Another issue to consider, when choosing a powder burn rate, is the time the powder takes to completely burn vs. the time the bullet spends in the barrel. Since the burn rate of nitrocellulose-based powders increases with increasing pressure, this can be a very difficult interaction to guess, and requires careful testing with gradual changes. Looking carefully at the left graph, there is a change in the curve, at about 0.8 ms. This is the point at which the powder is completely burned, and no new gas is created. With a faster powder, burnout occurs earlier, and with the slower powder, it occurs later. Propellant that is unburned when the bullet reaches the muzzle is wasted — it adds no energy to the bullet, but it does add to the recoil and muzzle blast. For maximum power, the powder should burn until the bullet is just short of the muzzle. Since smokeless powders burn, not detonate, the reaction can only take place on the surface of the powder. Smokeless powders come in a variety of shapes, which serve to determine how fast they burn, and also how the burn rate changes as the powder burns. The simplest shape is a ball powder, which is in the form of round or slightly flattened spheres.
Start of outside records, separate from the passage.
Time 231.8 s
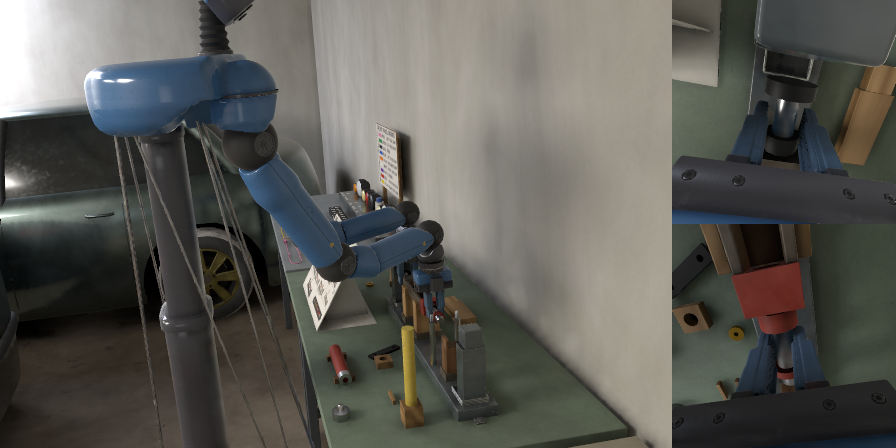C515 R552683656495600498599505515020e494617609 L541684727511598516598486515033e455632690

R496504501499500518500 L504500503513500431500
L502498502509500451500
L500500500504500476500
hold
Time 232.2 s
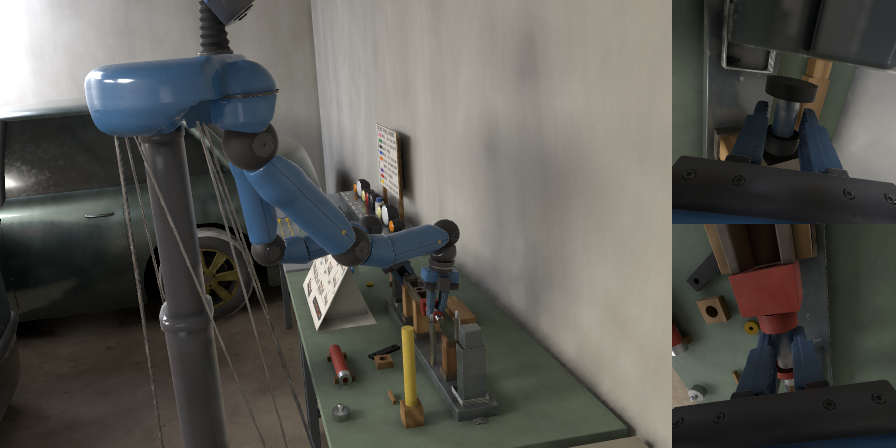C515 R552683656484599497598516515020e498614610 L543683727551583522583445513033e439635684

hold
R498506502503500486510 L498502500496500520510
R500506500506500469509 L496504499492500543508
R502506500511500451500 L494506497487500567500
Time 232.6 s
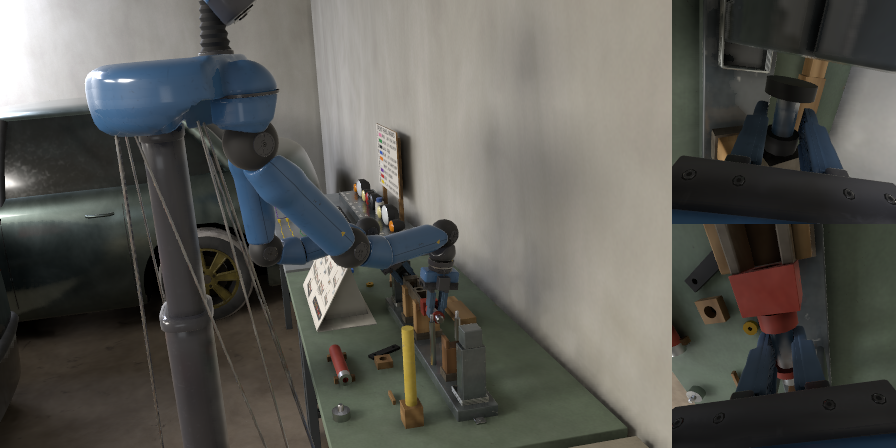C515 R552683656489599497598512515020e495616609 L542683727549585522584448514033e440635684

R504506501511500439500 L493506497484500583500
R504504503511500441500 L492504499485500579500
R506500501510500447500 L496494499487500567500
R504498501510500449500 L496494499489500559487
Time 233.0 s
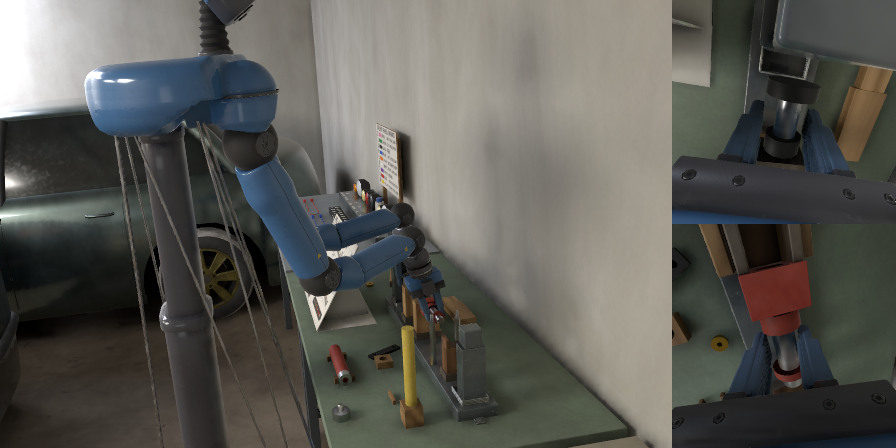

Ball powder has a comparatively small surface-area-to-volume ratio, so it burns comparatively slowly, and as it burns, its surface area decreases. This means as the powder burns, the burn rate slows down. To some degree, this can be offset by the use of a retardant coating on the surface of the powder, which slows the initial burn rate and flattens out the rate of change. Ball powders are generally formulated as slow pistol powders, or fast rifle powders. Flake powders are in the form of flat, round flakes which have a relatively high surface-area-to-volume ratio. Flake powders have a nearly constant rate of burn, and are usually formulated as fast pistol or shotgun powders. The last common shape is an extruded powder, which is in the form of a cylinder, sometimes hollow. Extruded powders generally have a lower ratio of nitroglycerin to nitrocellulose, and are often progressive burning — that is, they burn at a faster rate as they burn. Extruded powders are generally medium to slow rifle powders.

Muzzle pressure concerns

As the bullet exits the barrel, the residual pressure can be as high as 16,000PSI. While lengthening the barrel or reducing the amount of propellant gas will reduce this pressure, that often is not possible due to issues of firearm size and minimum required energy. Short-range target guns usually are chambered for.22 Long Rifle or .22 Short, which have very tiny powder capacities and little residual pressure. When higher energies are required for long-range shooting, hunting or anti-personnel use, high muzzle pressures are a necessary evil. With these high muzzle pressures come increased flash and noise from the muzzle blast, and, due to the large powder charges used, higher recoil. Recoil includes the reaction caused not just by the bullet, but also by the powder mass (the residual gases acting as a rocket exhaust).